図7-2に、野生型の部分配列(配列番号17)及び該部分配列に対応する改変パターンAの配列(配列番号18)および改変パターンBの配列(配列番号19)を示す。また、生後まもなくから恒常的な高血糖値を示したことから(
図7-3)、標的遺伝子の改変によって期待される表現型(疾患の発症)が認められた。
【0036】
(2)モザイク改変回避法
野生型マーモセットの自然交配胚の割球の核を移植した再構成胚(
図8A)は、仮親の子宮に移植後、146日に帝王切開により出生した。出生時体重は36.8g、子供は外貌上の異常は認められず(
図8B)、ドナー胚由来の親子鑑定結果が得られ(
図8C)、再構成胚の作出方法が確立された。
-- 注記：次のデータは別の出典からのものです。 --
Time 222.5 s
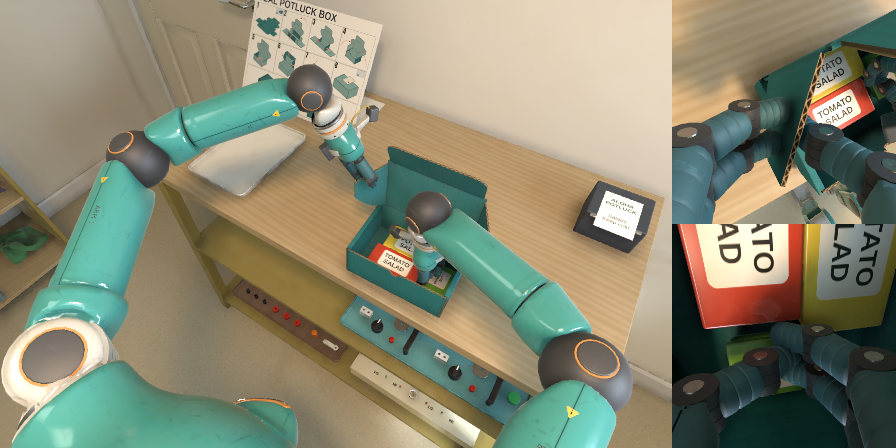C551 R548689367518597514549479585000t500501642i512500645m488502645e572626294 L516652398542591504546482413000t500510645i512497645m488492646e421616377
GV(Germinal Vesicle)卵子またはIVM-IVF(in vitro maturation-in vivo maturation)卵子にモザイク改変を引き起こすことが既知であるc-kit遺伝子標的CRISPR/Cas9(Kumita W. et al., Scientific Reports, 2019)を注入した後、発生したそれらの胚の割球を分割してドナーとする。それらのドナーから再構成胚を作出して発生させた割球を調べることにより、ドナー由来の均質な胚が作出されていることを確認することができる(
図9)。目的とする遺伝子改変パターンを示した胚を仮親雌マーモセットの子宮へ移植する。この個体作出法により、出生子を獲得することができる。出生したマーモセットの毛根細胞ゲノム由来サブクローンをシークエンス解析し、均質な遺伝子改変パターンが得られたことを確認することができる。
【0037】
3.考察
INS遺伝子を標的としたCRSPR/Cas9のマーモセット受精卵注入により、注入後発生した胚内で5つの標的遺伝子改変パターンが生じるモザイク改変を引き起こすことが明らかになったツールをもちいて、ツール注入後の発生胚の割球を分割して仮親へ移植することで、改変パターン数を3つにまで低減した個体を作出した。この結果により、本発明方法ではゲノム編集ツールを挿入した胚内で予想される標的遺伝子改変のパターン数を減らすことができ、出生個体でも、モザイク改変の割合を低減することが可能であることが明らかになった。また出生個体は期待する疾患の病態を生後1.5か月と早期に示したことから、本発明方法は出生個体の表現型発現に寄与したと考えられる。
【0038】
改変パターンを均質化した個体作出の手法においては、割球を核移植した胚が正常に妊娠、出生することが認められれば、標的遺伝子改変を均質化した個体の作出に有用であることが示される。その結果、モザイク改変胚の割球をドナーとして、再構築胚を作出して得られた割球および個体の均質化が確認され、遺伝子改変時に生じるモザイク改変の回避が可能であることが明らかになる。
【0039】
なお本発明は、piggyBacなどトランスポゾンシステムによる目的遺伝子挿入などゲノム編集技術以外の遺伝子改変ツールをもちいた個体作出でも適用可能である。またマーモセットに限らず、胚内の割球が分割可能なすべての動物種において、モザイク低減を可能とする有用な方法と考えられる。